When Is Debt Dangerous?

Debt assists a business until the business has trouble paying it off, either with new capital or with free cash flow. If things get really bad, the lenders can take control of the business. However, a more common (but still painful) scenario is that it has to raise new equity capital at a low price, thus permanently diluting shareholders. Having said that, the most common situation is where a company manages its debt reasonably well - and to its own advantage. The first thing to do when considering how much debt a business uses is to look at its cash and debt together.

See our latest analysis for VC

What Is VC's Net Debt?

The chart below, which you can click on for greater detail, shows that VC had ₩35.1b in debt in September 2024; about the same as the year before. However, because it has a cash reserve of ₩10.00b, its net debt is less, at about ₩25.1b.

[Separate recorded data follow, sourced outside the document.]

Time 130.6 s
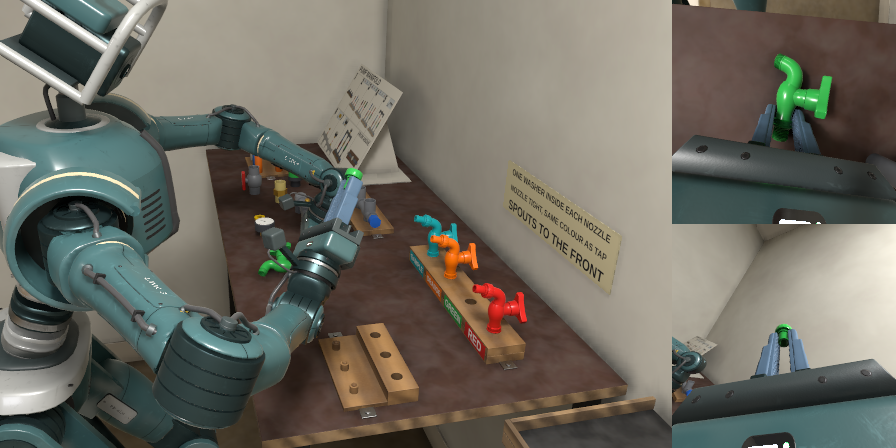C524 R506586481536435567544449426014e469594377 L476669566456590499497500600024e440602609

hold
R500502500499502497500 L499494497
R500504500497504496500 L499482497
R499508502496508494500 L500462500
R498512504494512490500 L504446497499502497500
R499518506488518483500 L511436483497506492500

debt-equity-history-analysis
KOSDAQ:A365900 Debt to Equity History January 22nd 2025

How Healthy Is VC's Balance Sheet?

According to the last reported balance sheet, VC had liabilities of ₩41.8b due within 12 months, and liabilities of ₩7.39b due beyond 12 months. Offsetting this, it had ₩10.00b in cash and ₩4.52b in receivables that were due within 12 months. So its liabilities outweigh the sum of its cash and (near-term) receivables by ₩34.7b.

This deficit casts a shadow over the ₩21.6b company, like a colossus towering over mere mortals. So we'd watch its balance sheet closely, without a doubt. After all, VC would likely require a major re-capitalisation if it had to pay its creditors today. The balance sheet is clearly the area to focus on when you are analysing debt. But it is VC's earnings that will influence how the balance sheet holds up in the future. So when considering debt, it's definitely worth looking at the earnings trend. Click here for an interactive snapshot.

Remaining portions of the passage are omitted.